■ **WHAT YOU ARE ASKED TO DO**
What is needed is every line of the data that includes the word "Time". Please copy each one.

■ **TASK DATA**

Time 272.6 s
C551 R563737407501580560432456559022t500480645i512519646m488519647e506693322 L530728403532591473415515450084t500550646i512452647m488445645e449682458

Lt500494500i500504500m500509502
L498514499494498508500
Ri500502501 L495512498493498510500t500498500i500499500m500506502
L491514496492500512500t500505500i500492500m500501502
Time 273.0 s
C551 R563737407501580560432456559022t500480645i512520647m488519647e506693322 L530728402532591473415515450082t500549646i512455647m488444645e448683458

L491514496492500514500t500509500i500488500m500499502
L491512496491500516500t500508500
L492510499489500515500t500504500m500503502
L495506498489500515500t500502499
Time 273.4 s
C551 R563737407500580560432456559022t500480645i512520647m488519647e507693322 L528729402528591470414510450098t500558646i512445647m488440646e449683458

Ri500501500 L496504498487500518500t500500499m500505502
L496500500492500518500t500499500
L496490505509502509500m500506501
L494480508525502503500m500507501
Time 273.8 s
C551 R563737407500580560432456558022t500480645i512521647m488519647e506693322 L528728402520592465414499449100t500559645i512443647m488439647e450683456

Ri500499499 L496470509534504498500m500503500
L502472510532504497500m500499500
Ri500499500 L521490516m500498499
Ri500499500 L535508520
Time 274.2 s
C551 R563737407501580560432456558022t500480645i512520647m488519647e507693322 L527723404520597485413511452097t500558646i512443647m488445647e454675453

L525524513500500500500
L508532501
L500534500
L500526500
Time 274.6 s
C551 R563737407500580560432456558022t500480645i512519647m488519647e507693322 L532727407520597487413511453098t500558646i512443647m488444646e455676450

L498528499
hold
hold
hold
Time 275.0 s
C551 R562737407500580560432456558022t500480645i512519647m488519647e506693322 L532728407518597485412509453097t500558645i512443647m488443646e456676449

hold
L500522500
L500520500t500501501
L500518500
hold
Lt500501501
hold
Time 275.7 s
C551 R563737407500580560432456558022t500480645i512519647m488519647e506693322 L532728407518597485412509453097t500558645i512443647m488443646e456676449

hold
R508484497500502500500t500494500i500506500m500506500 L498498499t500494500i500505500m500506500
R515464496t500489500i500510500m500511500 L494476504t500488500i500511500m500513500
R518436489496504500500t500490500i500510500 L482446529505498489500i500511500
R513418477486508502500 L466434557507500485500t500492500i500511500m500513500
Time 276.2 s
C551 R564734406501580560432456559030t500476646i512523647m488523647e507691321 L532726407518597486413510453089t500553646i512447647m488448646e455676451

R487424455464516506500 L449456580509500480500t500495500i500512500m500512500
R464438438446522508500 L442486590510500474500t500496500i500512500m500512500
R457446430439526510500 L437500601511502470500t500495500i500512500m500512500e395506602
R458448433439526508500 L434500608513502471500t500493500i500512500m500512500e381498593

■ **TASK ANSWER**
Time 272.6 s
Time 273.0 s
Time 273.4 s
Time 273.8 s
Time 274.2 s
Time 274.6 s
Time 275.0 s
Time 275.7 s
Time 276.2 s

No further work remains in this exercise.